Qualitätsgewinn bei der Rekrutierung
Homeoffice mit klaren Kommunikationsstrukturen – dieses Konzept hat sich bewährt. Und das für beide Seiten. Zu den offensichtlichen Vorteilen wie Zeitgewinn, Mietersparnis und eine bessere Ökobilanz kommt ein Qualitätsgewinn bei der Rekrutierung: Wir nutzen die Chance, die am besten zu uns passenden Fachkräfte zu finden und zu binden – ganz gleich, wo sie wohnen. Wer sich in einer hippen Metropole wohl fühlt, kein Problem. Einen Umzug in die Provinz erwartet hier niemand. Digitale Tools wie Google Meet, Asana und Slack sorgen für ein produktives Miteinander. Gemeinsame Projekte können hier auch zeitversetzt bearbeitet werden, was Deep-Work-Phasen ermöglicht, in denen man ungestört bleibt.

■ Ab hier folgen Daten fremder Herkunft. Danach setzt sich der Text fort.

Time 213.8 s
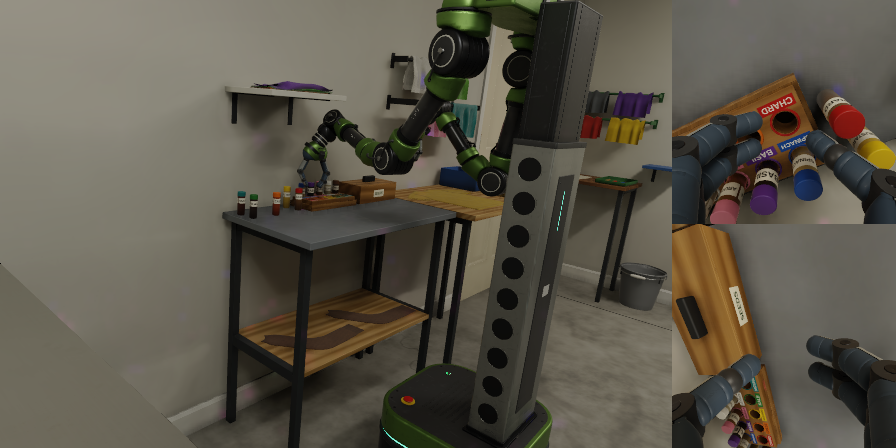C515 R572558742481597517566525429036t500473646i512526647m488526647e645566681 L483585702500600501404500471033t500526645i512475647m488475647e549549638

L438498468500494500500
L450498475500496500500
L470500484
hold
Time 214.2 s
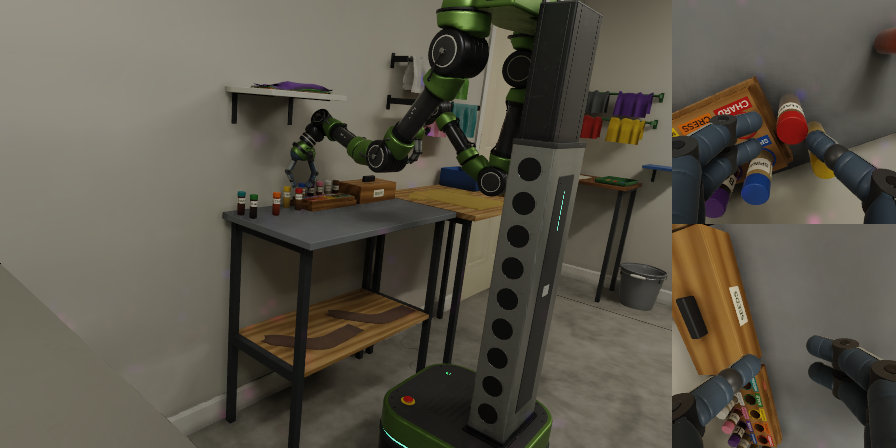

Unser Firmensitz, das beschauliche Engelskirchen im Bergischen Land, dient als Anlaufstelle für die organisierten Meetings – auch das Teambuilding am Lagerfeuer zählt dazu. Denn Elemente aus der Präsenzkultur, die das Wir-Gefühl stärken, sind in remote aufgestellten Unternehmen unverzichtbar. Das haben wir in der Pandemie gespürt, als „Stay home“ zum offiziellen Gebot wurde. Für das vermeintlich Nebensächliche, aber eben Verbindende muss man strukturell Raum schaffen. Wir verabreden uns regelrecht zum Geschichtenerzählen, zum Spaß haben. In einer Arbeitsumgebung, die auf Remote setzt, muss man den menschlich-motivierenden Austausch, der sich sonst im Büro spontan ergibt, aktiv gestalten.
Kulturwandel ist fällig
Die Pandemie war ein Feldversuch quer durch alle Branchen, der gerade in kleinen und mittleren Unternehmen die Offenheit vieler Personalverantwortlichen gefördert hat. Manch einer rieb sich die Augen: Vertrauen zahlt sich aus, die Arbeitsergebnisse leiden nicht – im Gegenteil. Selbstwirksamkeit hebt die Motivation und fördert die Identifikation mit dem Unternehmen. Umfragen dokumentieren ein Umdenken: Zwar wünschen sich nur die wenigsten Angestellten in Zukunft einen reinen Heimarbeitsplatz. Die meisten plädieren für einen Mix – allerdings mit höherem Homeoffice-Anteil als zuvor. Und vor allem: Sie hätten gerne Wahlfreiheit. Wo kann ich welche Tätigkeit am besten ausführen? Ich bin sicher: Jede und jeder hat dafür das nötige Gespür – es braucht kein Diktat.
Ein Kulturwandel ist fällig, auch um die Mitarbeiter der heranwachsenden Generation an sich binden zu können. Sie sind mündig und stellen Sinnfragen – sehr berechtigte, wie ich finde. Chefs, die nun wieder ihre Leute aus Gewohnheit oder auch Machtkalkül um sich scharen, um sie mit Top-Down-Erwartungen zu konfrontieren, können sich auf innere Kündigungen einstellen. Wie oft sind Menschen an Bord, die ihren Job eigentlich hassen, weil die Strukturen sie anöden? Und wie produktiv sind die noch? Es lohnt sich, hier einmal in Opportunitätskosten zu denken.
Loslegen im Kleinen
Wir erleben bei Wildling täglich, wie viel Motivation es freisetzt, wenn man sagt: Ich vertraue Euch, ihr werdet Euren Arbeitsalltag schon organisieren können. Wie legt man los? Experimentell gelingt das ganz niederschwellig: Einfach probieren in kleinen Einheiten – mit zunächst begrenzter Laufzeit und ehrlicher Evaluation. Und wenn die Pionier-Abteilung im eigenen Unternehmen beim Thema „Freiheit“ ins Schwärmen kommt, wird der Rollout im gesamten Unternehmen sicherlich zum Selbstläufer.